[FRIAM] acutely destructive fires in Utah/Grand Canyon
Steve Smith
sasmyth at swcp.com
Tue Jul 15 18:03:56 EDT 2025
DaveW -
I know you have moved from SoUtah to the Great Lakes (MI?) but must
still have family friends living back in Utah, not that far really from
both the North Rim fire which just burned the Grand Lodge (and much
more) there, and the LaSal FIreNado that was so spectacular and took out
a small off-grid community there.
I think you have reflected on feeling some regret over not taking
Climate Change more seriously earlier (we all have our processes and
paths around these types of things).
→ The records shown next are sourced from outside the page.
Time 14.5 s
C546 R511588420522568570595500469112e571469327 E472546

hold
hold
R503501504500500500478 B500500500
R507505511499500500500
I grew up around fire and
fire-fighting, mostly in rural pinon/ponderosa forests with my father as
a USFS disctrict ranger who used to also spend one or several multi-week
stints leading fire-crews in the Pacific NW or California. There was
no conception of there being a global scale warming/drying, but I do
remember him being acutely aware that "a good Spring" meant "a bad
Summer" in those Pacific forests, yielding a great deal more
undergrowth, etc to carry fire on the ground even before/outside the
bigger-hotter fires that would travel crown-crown.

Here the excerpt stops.